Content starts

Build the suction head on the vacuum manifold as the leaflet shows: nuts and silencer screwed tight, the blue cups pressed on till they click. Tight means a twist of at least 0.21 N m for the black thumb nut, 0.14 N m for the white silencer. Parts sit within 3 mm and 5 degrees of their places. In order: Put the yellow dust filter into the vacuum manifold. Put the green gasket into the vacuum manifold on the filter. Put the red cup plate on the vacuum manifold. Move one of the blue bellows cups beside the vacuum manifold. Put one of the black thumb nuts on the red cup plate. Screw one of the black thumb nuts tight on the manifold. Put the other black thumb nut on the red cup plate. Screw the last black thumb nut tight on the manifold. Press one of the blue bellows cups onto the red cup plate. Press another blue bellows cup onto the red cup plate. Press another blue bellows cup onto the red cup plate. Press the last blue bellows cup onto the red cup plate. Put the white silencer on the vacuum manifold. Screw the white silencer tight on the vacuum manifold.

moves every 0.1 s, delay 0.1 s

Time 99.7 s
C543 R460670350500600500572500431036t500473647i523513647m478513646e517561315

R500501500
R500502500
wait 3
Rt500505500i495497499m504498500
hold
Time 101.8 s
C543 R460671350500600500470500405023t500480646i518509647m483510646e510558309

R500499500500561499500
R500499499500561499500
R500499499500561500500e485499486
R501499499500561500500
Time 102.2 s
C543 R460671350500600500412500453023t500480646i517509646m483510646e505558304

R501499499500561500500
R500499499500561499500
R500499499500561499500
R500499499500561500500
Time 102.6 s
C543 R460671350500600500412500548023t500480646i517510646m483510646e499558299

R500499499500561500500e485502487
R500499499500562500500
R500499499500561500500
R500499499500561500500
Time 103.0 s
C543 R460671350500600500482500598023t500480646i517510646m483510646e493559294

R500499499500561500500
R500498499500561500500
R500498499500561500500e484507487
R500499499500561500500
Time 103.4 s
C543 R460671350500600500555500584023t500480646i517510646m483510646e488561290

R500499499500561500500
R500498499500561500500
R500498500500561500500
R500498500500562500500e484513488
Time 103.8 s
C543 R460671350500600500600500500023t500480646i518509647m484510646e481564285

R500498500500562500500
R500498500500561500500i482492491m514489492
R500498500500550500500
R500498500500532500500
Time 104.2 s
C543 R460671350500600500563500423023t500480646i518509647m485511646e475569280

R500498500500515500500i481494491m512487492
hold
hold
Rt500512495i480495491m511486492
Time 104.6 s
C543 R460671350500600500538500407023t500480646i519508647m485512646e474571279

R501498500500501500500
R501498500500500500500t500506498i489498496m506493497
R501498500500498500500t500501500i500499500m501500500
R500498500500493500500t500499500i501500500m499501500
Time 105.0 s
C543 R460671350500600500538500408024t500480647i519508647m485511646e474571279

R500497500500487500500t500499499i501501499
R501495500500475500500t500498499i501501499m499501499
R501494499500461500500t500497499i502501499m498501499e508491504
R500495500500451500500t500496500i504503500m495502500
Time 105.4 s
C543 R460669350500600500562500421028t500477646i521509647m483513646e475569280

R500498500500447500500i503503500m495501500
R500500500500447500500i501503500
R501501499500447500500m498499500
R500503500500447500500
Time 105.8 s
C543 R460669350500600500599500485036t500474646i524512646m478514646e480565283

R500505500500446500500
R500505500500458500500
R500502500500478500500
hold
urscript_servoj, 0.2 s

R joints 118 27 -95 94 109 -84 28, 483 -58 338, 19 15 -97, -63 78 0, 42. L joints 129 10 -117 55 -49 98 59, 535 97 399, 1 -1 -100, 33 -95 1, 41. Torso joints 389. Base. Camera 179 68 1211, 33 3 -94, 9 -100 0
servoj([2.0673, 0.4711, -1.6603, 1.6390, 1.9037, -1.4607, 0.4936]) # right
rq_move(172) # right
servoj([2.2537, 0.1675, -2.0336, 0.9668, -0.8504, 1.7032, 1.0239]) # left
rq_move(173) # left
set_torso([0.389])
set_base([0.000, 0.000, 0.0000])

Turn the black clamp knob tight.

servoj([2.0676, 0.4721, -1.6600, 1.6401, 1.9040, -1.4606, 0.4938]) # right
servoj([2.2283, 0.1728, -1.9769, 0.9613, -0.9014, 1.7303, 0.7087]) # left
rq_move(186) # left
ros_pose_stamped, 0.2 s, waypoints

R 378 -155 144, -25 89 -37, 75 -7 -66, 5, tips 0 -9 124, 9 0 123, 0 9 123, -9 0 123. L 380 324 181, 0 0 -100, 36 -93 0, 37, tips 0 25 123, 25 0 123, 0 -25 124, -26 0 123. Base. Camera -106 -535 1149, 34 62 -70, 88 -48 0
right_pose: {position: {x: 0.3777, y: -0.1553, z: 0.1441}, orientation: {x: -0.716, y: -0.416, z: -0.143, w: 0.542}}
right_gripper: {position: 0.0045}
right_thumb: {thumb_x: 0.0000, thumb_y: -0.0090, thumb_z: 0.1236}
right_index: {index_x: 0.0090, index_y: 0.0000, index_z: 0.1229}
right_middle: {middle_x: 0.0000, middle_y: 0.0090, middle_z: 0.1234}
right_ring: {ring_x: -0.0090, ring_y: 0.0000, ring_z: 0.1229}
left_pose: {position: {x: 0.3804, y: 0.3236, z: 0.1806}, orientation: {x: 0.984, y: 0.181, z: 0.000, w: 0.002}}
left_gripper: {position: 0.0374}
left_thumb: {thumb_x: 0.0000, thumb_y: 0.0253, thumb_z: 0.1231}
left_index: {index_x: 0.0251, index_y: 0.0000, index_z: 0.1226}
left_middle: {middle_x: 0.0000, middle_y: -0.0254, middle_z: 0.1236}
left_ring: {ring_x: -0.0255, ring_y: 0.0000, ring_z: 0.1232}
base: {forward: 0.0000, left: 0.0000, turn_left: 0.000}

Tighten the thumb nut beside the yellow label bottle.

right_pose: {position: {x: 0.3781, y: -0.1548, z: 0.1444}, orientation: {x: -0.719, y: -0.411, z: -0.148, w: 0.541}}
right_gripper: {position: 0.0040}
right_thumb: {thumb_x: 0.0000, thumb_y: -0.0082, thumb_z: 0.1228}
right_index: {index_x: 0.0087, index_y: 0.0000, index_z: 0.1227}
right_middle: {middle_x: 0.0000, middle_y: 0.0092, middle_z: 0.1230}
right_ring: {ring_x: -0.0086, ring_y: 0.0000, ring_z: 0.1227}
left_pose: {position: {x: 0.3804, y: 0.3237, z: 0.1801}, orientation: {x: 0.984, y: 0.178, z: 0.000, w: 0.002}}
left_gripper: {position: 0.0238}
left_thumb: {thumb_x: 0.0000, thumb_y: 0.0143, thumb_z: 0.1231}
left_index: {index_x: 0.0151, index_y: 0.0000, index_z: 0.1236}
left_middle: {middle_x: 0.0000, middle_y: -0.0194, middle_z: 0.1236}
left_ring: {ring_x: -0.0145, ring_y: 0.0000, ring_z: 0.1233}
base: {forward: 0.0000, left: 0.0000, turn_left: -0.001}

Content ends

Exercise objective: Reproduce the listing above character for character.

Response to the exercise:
Build the suction head on the vacuum manifold as the leaflet shows: nuts and silencer screwed tight, the blue cups pressed on till they click. Tight means a twist of at least 0.21 N m for the black thumb nut, 0.14 N m for the white silencer. Parts sit within 3 mm and 5 degrees of their places. In order: Put the yellow dust filter into the vacuum manifold. Put the green gasket into the vacuum manifold on the filter. Put the red cup plate on the vacuum manifold. Move one of the blue bellows cups beside the vacuum manifold. Put one of the black thumb nuts on the red cup plate. Screw one of the black thumb nuts tight on the manifold. Put the other black thumb nut on the red cup plate. Screw the last black thumb nut tight on the manifold. Press one of the blue bellows cups onto the red cup plate. Press another blue bellows cup onto the red cup plate. Press another blue bellows cup onto the red cup plate. Press the last blue bellows cup onto the red cup plate. Put the white silencer on the vacuum manifold. Screw the white silencer tight on the vacuum manifold.

moves every 0.1 s, delay 0.1 s

Time 99.7 s
C543 R460670350500600500572500431036t500473647i523513647m478513646e517561315

R500501500
R500502500
wait 3
Rt500505500i495497499m504498500
hold
Time 101.8 s
C543 R460671350500600500470500405023t500480646i518509647m483510646e510558309

R500499500500561499500
R500499499500561499500
R500499499500561500500e485499486
R501499499500561500500
Time 102.2 s
C543 R460671350500600500412500453023t500480646i517509646m483510646e505558304

R501499499500561500500
R500499499500561499500
R500499499500561499500
R500499499500561500500
Time 102.6 s
C543 R460671350500600500412500548023t500480646i517510646m483510646e499558299

R500499499500561500500e485502487
R500499499500562500500
R500499499500561500500
R500499499500561500500
Time 103.0 s
C543 R460671350500600500482500598023t500480646i517510646m483510646e493559294

R500499499500561500500
R500498499500561500500
R500498499500561500500e484507487
R500499499500561500500
Time 103.4 s
C543 R460671350500600500555500584023t500480646i517510646m483510646e488561290

R500499499500561500500
R500498499500561500500
R500498500500561500500
R500498500500562500500e484513488
Time 103.8 s
C543 R460671350500600500600500500023t500480646i518509647m484510646e481564285

R500498500500562500500
R500498500500561500500i482492491m514489492
R500498500500550500500
R500498500500532500500
Time 104.2 s
C543 R460671350500600500563500423023t500480646i518509647m485511646e475569280

R500498500500515500500i481494491m512487492
hold
hold
Rt500512495i480495491m511486492
Time 104.6 s
C543 R460671350500600500538500407023t500480646i519508647m485512646e474571279

R501498500500501500500
R501498500500500500500t500506498i489498496m506493497
R501498500500498500500t500501500i500499500m501500500
R500498500500493500500t500499500i501500500m499501500
Time 105.0 s
C543 R460671350500600500538500408024t500480647i519508647m485511646e474571279

R500497500500487500500t500499499i501501499
R501495500500475500500t500498499i501501499m499501499
R501494499500461500500t500497499i502501499m498501499e508491504
R500495500500451500500t500496500i504503500m495502500
Time 105.4 s
C543 R460669350500600500562500421028t500477646i521509647m483513646e475569280

R500498500500447500500i503503500m495501500
R500500500500447500500i501503500
R501501499500447500500m498499500
R500503500500447500500
Time 105.8 s
C543 R460669350500600500599500485036t500474646i524512646m478514646e480565283

R500505500500446500500
R500505500500458500500
R500502500500478500500
hold
urscript_servoj, 0.2 s

R joints 118 27 -95 94 109 -84 28, 483 -58 338, 19 15 -97, -63 78 0, 42. L joints 129 10 -117 55 -49 98 59, 535 97 399, 1 -1 -100, 33 -95 1, 41. Torso joints 389. Base. Camera 179 68 1211, 33 3 -94, 9 -100 0
servoj([2.0673, 0.4711, -1.6603, 1.6390, 1.9037, -1.4607, 0.4936]) # right
rq_move(172) # right
servoj([2.2537, 0.1675, -2.0336, 0.9668, -0.8504, 1.7032, 1.0239]) # left
rq_move(173) # left
set_torso([0.389])
set_base([0.000, 0.000, 0.0000])

Turn the black clamp knob tight.

servoj([2.0676, 0.4721, -1.6600, 1.6401, 1.9040, -1.4606, 0.4938]) # right
servoj([2.2283, 0.1728, -1.9769, 0.9613, -0.9014, 1.7303, 0.7087]) # left
rq_move(186) # left
ros_pose_stamped, 0.2 s, waypoints

R 378 -155 144, -25 89 -37, 75 -7 -66, 5, tips 0 -9 124, 9 0 123, 0 9 123, -9 0 123. L 380 324 181, 0 0 -100, 36 -93 0, 37, tips 0 25 123, 25 0 123, 0 -25 124, -26 0 123. Base. Camera -106 -535 1149, 34 62 -70, 88 -48 0
right_pose: {position: {x: 0.3777, y: -0.1553, z: 0.1441}, orientation: {x: -0.716, y: -0.416, z: -0.143, w: 0.542}}
right_gripper: {position: 0.0045}
right_thumb: {thumb_x: 0.0000, thumb_y: -0.0090, thumb_z: 0.1236}
right_index: {index_x: 0.0090, index_y: 0.0000, index_z: 0.1229}
right_middle: {middle_x: 0.0000, middle_y: 0.0090, middle_z: 0.1234}
right_ring: {ring_x: -0.0090, ring_y: 0.0000, ring_z: 0.1229}
left_pose: {position: {x: 0.3804, y: 0.3236, z: 0.1806}, orientation: {x: 0.984, y: 0.181, z: 0.000, w: 0.002}}
left_gripper: {position: 0.0374}
left_thumb: {thumb_x: 0.0000, thumb_y: 0.0253, thumb_z: 0.1231}
left_index: {index_x: 0.0251, index_y: 0.0000, index_z: 0.1226}
left_middle: {middle_x: 0.0000, middle_y: -0.0254, middle_z: 0.1236}
left_ring: {ring_x: -0.0255, ring_y: 0.0000, ring_z: 0.1232}
base: {forward: 0.0000, left: 0.0000, turn_left: 0.000}

Tighten the thumb nut beside the yellow label bottle.

right_pose: {position: {x: 0.3781, y: -0.1548, z: 0.1444}, orientation: {x: -0.719, y: -0.411, z: -0.148, w: 0.541}}
right_gripper: {position: 0.0040}
right_thumb: {thumb_x: 0.0000, thumb_y: -0.0082, thumb_z: 0.1228}
right_index: {index_x: 0.0087, index_y: 0.0000, index_z: 0.1227}
right_middle: {middle_x: 0.0000, middle_y: 0.0092, middle_z: 0.1230}
right_ring: {ring_x: -0.0086, ring_y: 0.0000, ring_z: 0.1227}
left_pose: {position: {x: 0.3804, y: 0.3237, z: 0.1801}, orientation: {x: 0.984, y: 0.178, z: 0.000, w: 0.002}}
left_gripper: {position: 0.0238}
left_thumb: {thumb_x: 0.0000, thumb_y: 0.0143, thumb_z: 0.1231}
left_index: {index_x: 0.0151, index_y: 0.0000, index_z: 0.1236}
left_middle: {middle_x: 0.0000, middle_y: -0.0194, middle_z: 0.1236}
left_ring: {ring_x: -0.0145, ring_y: 0.0000, ring_z: 0.1233}
base: {forward: 0.0000, left: 0.0000, turn_left: -0.001}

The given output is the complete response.